Unit Reskrim Polsek Muara Badak berhasil mengungkap kasus pencurian suku cadang mobil yang terjadi di Desa Badak Baru, Kecamatan Muara Badak, Kutai Kartanegara. Seorang pria berinisial KDS alias Joni (43) ditangkap di rumahnya, setelah polisi menemukan bukti kuat keterlibatannya dalam kasus tersebut.

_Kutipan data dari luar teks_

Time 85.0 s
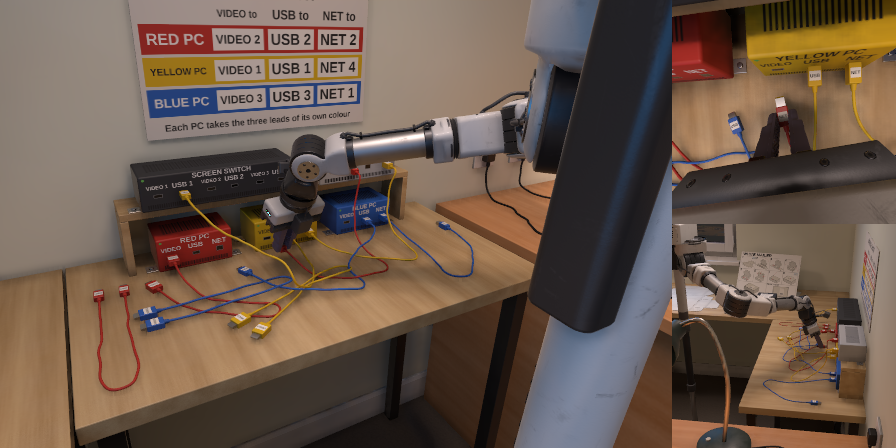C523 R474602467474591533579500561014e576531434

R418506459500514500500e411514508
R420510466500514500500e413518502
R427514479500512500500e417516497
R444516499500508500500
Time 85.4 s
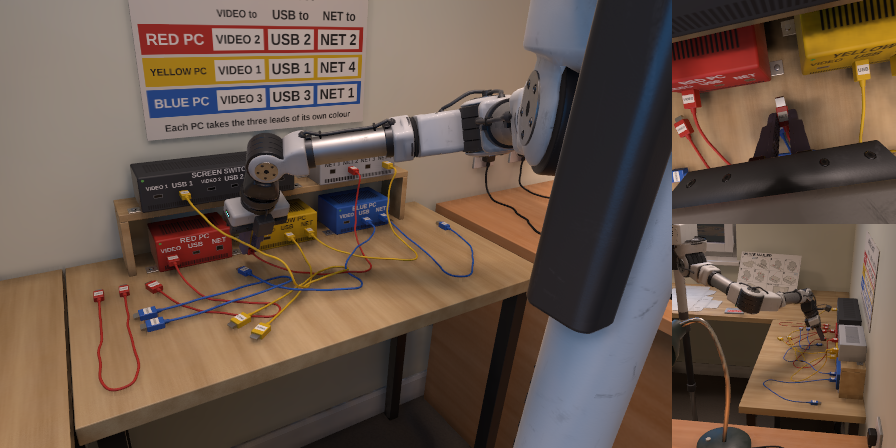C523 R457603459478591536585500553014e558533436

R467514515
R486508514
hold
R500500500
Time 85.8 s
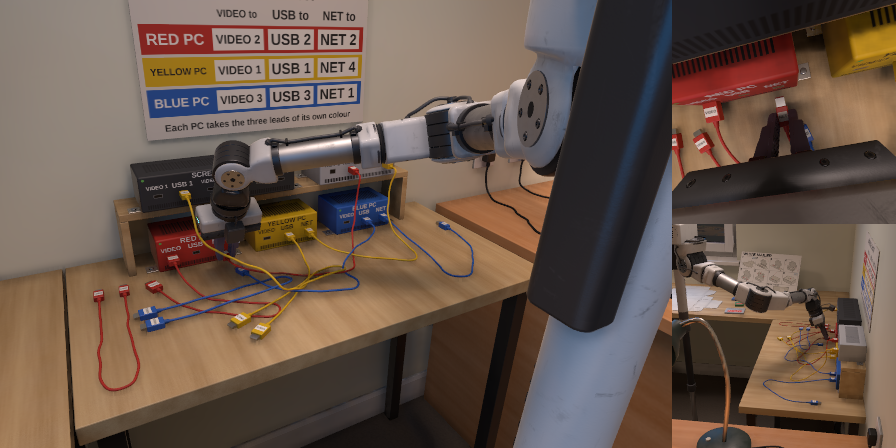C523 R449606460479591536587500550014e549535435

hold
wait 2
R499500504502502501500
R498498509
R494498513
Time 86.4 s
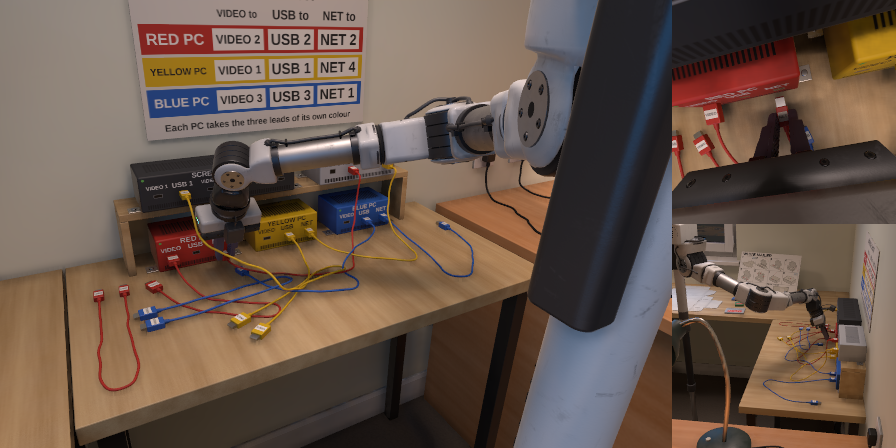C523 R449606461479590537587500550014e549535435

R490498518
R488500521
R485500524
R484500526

Hal ini berawal dari laporan warga bernama Usman (35) pada Selasa, 11 November 2025, bahwa mobilnya kehilangan sejumlah bagian penting, seperti pintu hingga kap mesin senilai sekitar Rp10 juta.
Kapolsek Muara Badak, IPTU Danang Wahyu Rahardika, menjelaskan bahwa pencurian suku cadang mobil terjadi seminggu sebelumnya pada Selasa, 4 November 2025, sekitar pukul 05.00 WITA. Korban, Angga Rosi Baktiar, mengetahui bahwa mobil yang sedang menunggu perbaikan telah kehilangan berbagai suku cadang. Bagian yang hilang termasuk satu set pintu depan dan belakang, pintu bagasi, jok mobil, door trim, dashboard, hingga kap mesin. Korban melaporkan kejadian tersebut ke Polsek Muara Badak, dan tim Reskrim langsung melakukan investigasi.
Setelah melakukan olah tempat kejadian, polisi berhasil mengidentifikasi Krispin Da Silva alias Joni sebagai tersangka utama. Joni diamankan di rumahnya pada Selasa malam, 11 November 2025, tanpa memberikan perlawanan. Selama interogasi, Joni mengakui perbuatannya dan membimbing polisi ke lokasi penyimpanan barang bukti.
Dari penggeledahan di rumah Joni, polisi berhasil menemukan sejumlah barang bukti, seperti ponsel, door trim, dashboard, jok mobil, pintu mobil, hingga kap mesin. Barang bukti tersebut disita untuk proses penyidikan lebih lanjut. Polsek Muara Badak berjanji akan melakukan pengembangan kasus ini, termasuk mengidentifikasi kemungkinan keterlibatan pihak lain atau perdagangan hasil curian ke luar daerah. Tujuannya adalah untuk memastikan apakah Joni beroperasi sendiri atau merupakan bagian dari jaringan pencurian yang lebih luas.